旅の疲れも出たのか、旦那さまがわたしに託した後はずっと眠っていたのだが、宴に肉の追加が来たときだけ起きた。ううん、あれは起きていたのかしら。
寝ぼけた顔で、わたしの倍の量の羊肉を食べて、ファラウラはまた寝た。
それからは起きてない。
水分は補給したほうがいいと思うのだけど、体を揺らすと不機嫌そうな顔で唸るので、そのまま眠らせている。
「……旦那さま」
「なんだ?」
「あの、わたしが旦那さまを女の子だと思い込んでいたことなのですが」
「いきなり、どうした」
「父に確認したのです。子どものころのことなら父に聞けばわかるかと思って」
「お前の心の中のことが、熊王アルド殿にわかるのか?……どうせ、俺の見かけが男らしくなかったからだろう。護衛として活躍したこともなかったしな」
あらら。わたしが思うよりずっと、旦那さまはこのことで悩んでいたようだ。
武術大会で父さまと会うまで待つのではなく、早くマズナブ王国に向けて手紙を出せば良かった。
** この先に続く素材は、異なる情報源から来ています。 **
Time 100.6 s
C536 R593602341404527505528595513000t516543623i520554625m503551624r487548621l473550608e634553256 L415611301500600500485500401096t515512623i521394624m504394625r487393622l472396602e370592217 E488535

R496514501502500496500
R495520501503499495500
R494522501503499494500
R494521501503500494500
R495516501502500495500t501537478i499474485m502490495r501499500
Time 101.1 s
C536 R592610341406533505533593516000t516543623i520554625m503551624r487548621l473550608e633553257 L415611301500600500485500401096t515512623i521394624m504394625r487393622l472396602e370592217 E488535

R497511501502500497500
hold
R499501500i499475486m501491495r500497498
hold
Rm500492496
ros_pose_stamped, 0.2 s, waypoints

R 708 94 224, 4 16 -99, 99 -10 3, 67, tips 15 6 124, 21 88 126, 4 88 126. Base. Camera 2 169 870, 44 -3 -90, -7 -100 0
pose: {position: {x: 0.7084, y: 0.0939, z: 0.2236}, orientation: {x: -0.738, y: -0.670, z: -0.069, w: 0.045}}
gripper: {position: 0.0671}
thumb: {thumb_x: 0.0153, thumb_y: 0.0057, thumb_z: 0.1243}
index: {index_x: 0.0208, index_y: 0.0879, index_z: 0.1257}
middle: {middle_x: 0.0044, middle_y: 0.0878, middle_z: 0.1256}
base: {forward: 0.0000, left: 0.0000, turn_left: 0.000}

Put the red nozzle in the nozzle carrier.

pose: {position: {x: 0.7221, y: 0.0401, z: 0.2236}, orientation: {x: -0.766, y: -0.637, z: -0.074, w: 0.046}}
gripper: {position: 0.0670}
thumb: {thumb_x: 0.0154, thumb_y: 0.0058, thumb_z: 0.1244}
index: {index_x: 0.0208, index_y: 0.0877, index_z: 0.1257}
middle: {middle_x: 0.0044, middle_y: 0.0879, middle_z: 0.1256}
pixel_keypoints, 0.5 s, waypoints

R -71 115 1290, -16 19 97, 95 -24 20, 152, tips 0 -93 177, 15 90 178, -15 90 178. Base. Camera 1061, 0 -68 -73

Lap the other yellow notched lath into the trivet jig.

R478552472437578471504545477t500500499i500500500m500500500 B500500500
「旦那さまがいなくなった後、わたしはすごく寂しがったそうなんです」
「そうか。……お前と離されて、俺も寂しかったぞ」
「……旦那さまがどこへ行ったのか、わたしは何度も何度も父に聞きました。父はわたしを怒ったそうです。ここにいたことを知られたら、あなたに危険が及ぶ、と」
旦那さまは怪訝そうな表情になった。
「なぜ……いや、そうか。熊王殿やお前の名前でなにかを渡されたら、ガキだった俺はなにも考えずに受け取っていたかもしれない。たとえ毒の入ったお菓子でも」
わたしは頷く。
それはマズナブ王国にとっても危険なことだ。
わたしや父さまの名前で贈られたものが皇太子の命を奪ったとしたら、利用されただけだと判明したとしても、ファダー帝国との友好は瓦解するだろう。
皇帝陛下は父さまを信頼して、秘密裏に旦那さまを預けてくれたのだから。
皇太子という旦那さまの立場が確立するまでは、偽装に騙されないほど深く付き合うこともできなかった。父さまの傀儡だと思われでもしたら、ほかの貴族のいらない反感を買うことになる。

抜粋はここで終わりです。